Closed lmkirvan closed 6 years ago
Hi - I'm glad you're finding the package useful!
Regarding the NaN - is it possible you have a NA value in phi
? Also - a long shot here - did you mean to write params$phi
rather than parems$phi
, i.e. just a typo?
If you want to share the data to make the error reproducible, that might also help us troubleshoot.
-k
I can save the values of phi if that would be helpful. Let me know and I can send it to you via email, or updload to a github repo. The phi I'm using does not include any NA values and all rows sum to 1. There are several zero values (because of rounding), but I understood that wouldn't be a problem. I think that it's a problem with the distance function as written.

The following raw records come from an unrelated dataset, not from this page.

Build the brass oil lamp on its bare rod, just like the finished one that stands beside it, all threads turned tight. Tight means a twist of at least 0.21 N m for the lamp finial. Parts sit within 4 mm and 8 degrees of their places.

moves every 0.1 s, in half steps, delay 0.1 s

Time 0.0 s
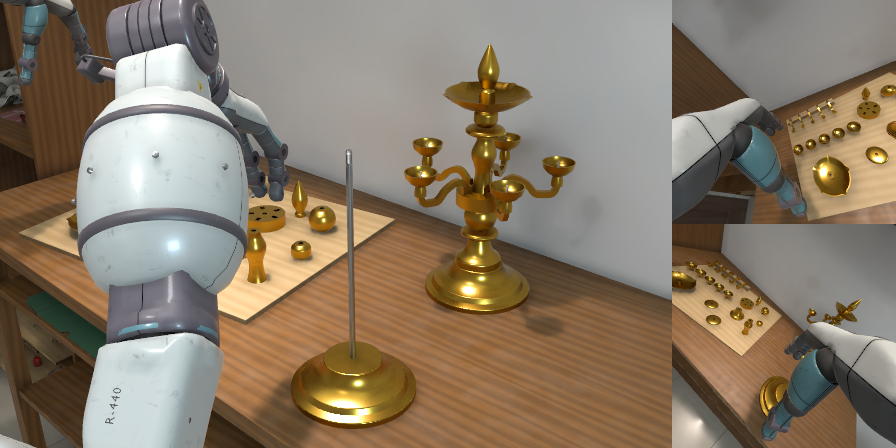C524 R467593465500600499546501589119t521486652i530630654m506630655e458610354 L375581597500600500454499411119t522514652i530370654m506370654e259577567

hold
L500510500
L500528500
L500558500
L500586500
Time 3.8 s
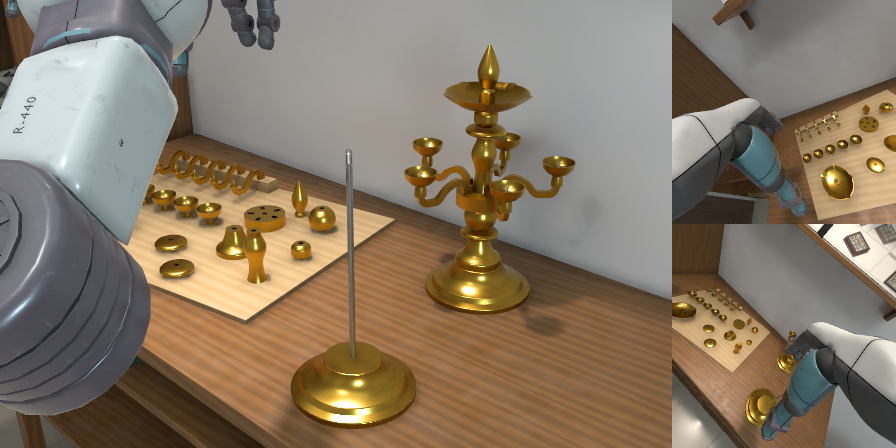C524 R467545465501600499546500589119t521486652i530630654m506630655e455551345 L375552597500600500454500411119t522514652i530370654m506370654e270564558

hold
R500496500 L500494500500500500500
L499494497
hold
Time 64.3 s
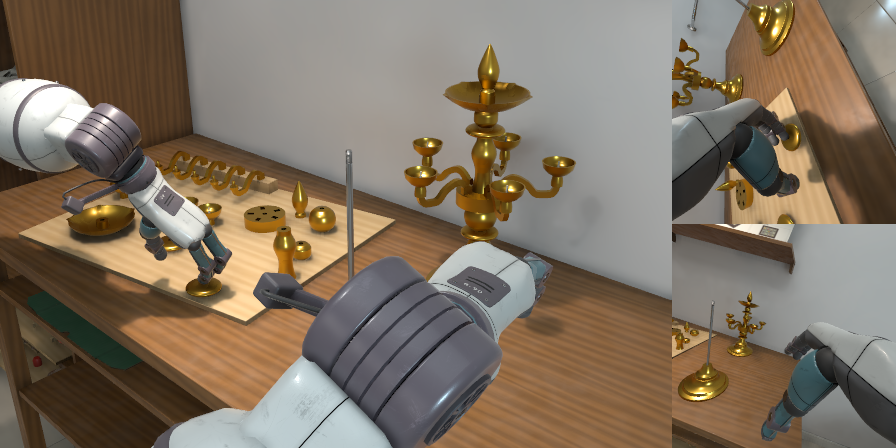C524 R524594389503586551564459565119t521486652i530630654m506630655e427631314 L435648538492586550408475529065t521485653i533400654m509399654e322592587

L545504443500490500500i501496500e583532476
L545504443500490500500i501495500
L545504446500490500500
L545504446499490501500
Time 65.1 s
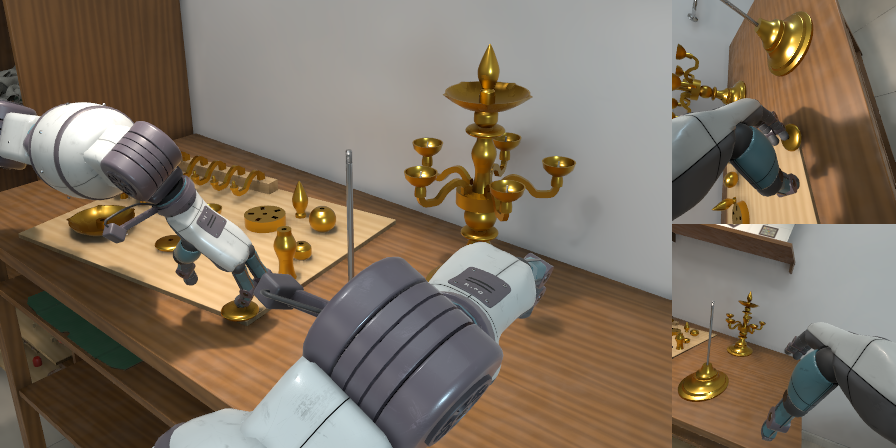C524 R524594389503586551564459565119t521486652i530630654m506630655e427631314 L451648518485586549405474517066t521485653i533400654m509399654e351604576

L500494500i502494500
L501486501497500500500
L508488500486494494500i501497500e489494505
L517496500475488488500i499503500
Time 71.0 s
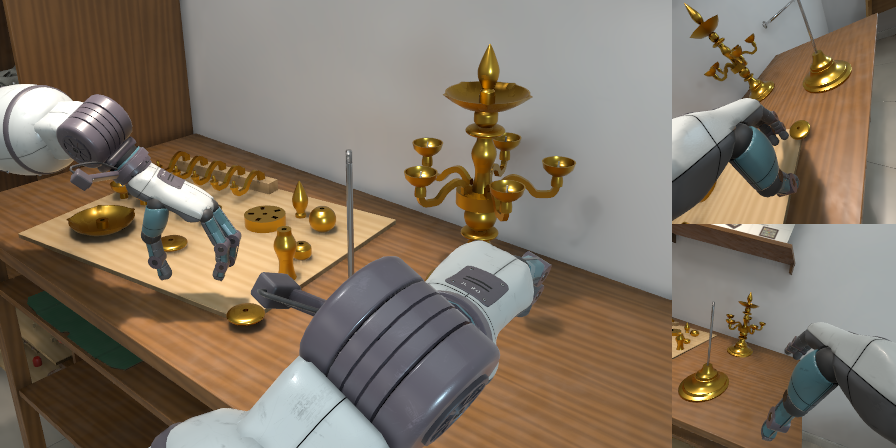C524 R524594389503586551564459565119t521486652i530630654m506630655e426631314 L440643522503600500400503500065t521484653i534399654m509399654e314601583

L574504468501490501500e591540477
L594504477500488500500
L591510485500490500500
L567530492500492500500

jsPCA2<- function (phi) { jensenShannon2 <- function(x, y) { m <- 0.5 * (x + y) 0.5 * sum(x * log(x/m)) + 0.5 * sum(y * log(y/m)) } dist.mat <- proxy::dist(x = phi, method = 'Jaccard') return(dist.mat) pca.fit <- stats::cmdscale(dist.mat, k = 2) data.frame(x = pca.fit[, 1], y = pca.fit[, 2]) }
As you can see, I edited the jsPCA function and using another distance metric (chosen at random) does not return NaN.

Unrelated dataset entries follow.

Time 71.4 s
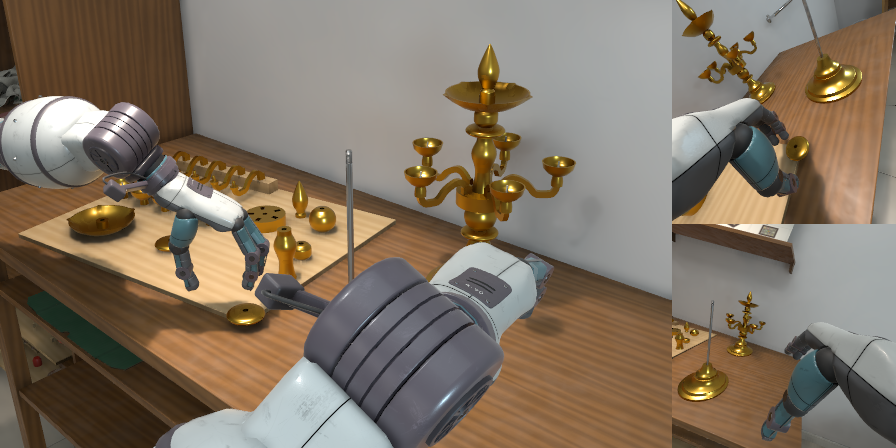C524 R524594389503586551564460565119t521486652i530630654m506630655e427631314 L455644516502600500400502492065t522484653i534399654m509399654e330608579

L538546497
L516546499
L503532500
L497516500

I've also spotted a question on SO that looks like someone is experiencing a similar problem.
http://stackoverflow.com/questions/35830008/r-ldavis-k-2-createjson-error
Let me know if you'd like the phi file.
Thanks for you help.
-L
On Fri, Apr 22, 2016 at 3:07 PM, Kenny Shirley notifications@github.com wrote:
Hi - I'm glad you're finding the package useful!
Regarding the NaN - is it possible you have a NA value in phi? Also - a long shot here - did you mean to write params$phi rather than parems$phi, i.e. just a typo?
If you want to share the data to make the error reproducible, that might also help us troubleshoot.
-k
— You are receiving this because you authored the thread. Reply to this email directly or view it on GitHub https://github.com/cpsievert/LDAvis/issues/56#issuecomment-213556822
NaN are returned when you have 0 values in phi matrix. That's why you have to add constant to every value in phi matrix, like it is done in tutorial.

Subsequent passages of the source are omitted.